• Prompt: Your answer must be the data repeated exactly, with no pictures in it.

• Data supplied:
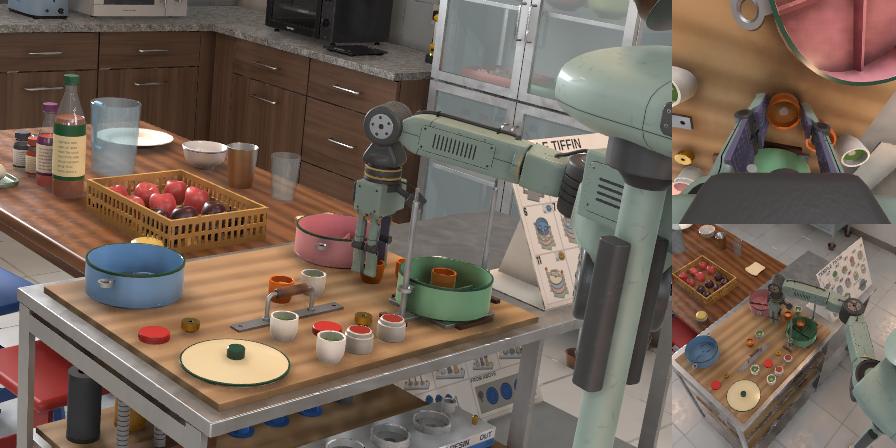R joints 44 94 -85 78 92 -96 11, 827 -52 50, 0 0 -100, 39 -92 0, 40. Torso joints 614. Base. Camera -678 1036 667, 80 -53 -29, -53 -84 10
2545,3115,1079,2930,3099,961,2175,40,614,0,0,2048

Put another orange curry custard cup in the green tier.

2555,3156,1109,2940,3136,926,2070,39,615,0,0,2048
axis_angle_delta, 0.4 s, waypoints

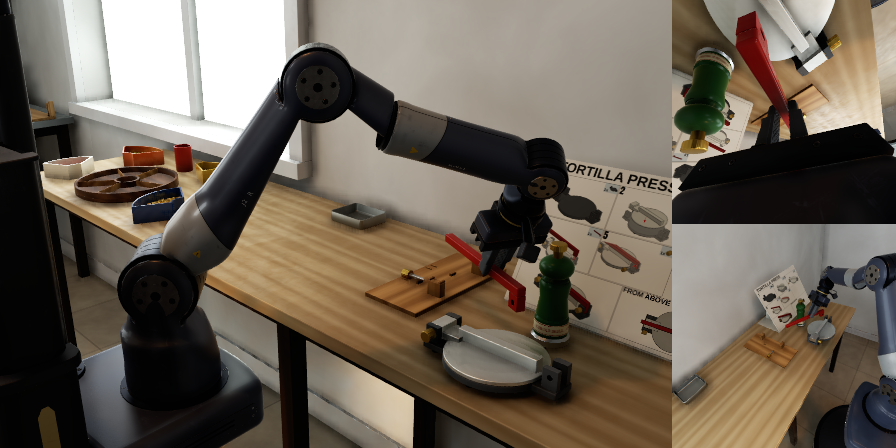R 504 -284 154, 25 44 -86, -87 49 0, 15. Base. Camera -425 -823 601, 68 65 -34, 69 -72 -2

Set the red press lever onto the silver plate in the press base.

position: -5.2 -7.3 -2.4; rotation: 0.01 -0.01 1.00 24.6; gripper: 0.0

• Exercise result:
R joints 44 94 -85 78 92 -96 11, 827 -52 50, 0 0 -100, 39 -92 0, 40. Torso joints 614. Base. Camera -678 1036 667, 80 -53 -29, -53 -84 10
2545,3115,1079,2930,3099,961,2175,40,614,0,0,2048

Put another orange curry custard cup in the green tier.

2555,3156,1109,2940,3136,926,2070,39,615,0,0,2048
axis_angle_delta, 0.4 s, waypoints

R 504 -284 154, 25 44 -86, -87 49 0, 15. Base. Camera -425 -823 601, 68 65 -34, 69 -72 -2

Set the red press lever onto the silver plate in the press base.

position: -5.2 -7.3 -2.4; rotation: 0.01 -0.01 1.00 24.6; gripper: 0.0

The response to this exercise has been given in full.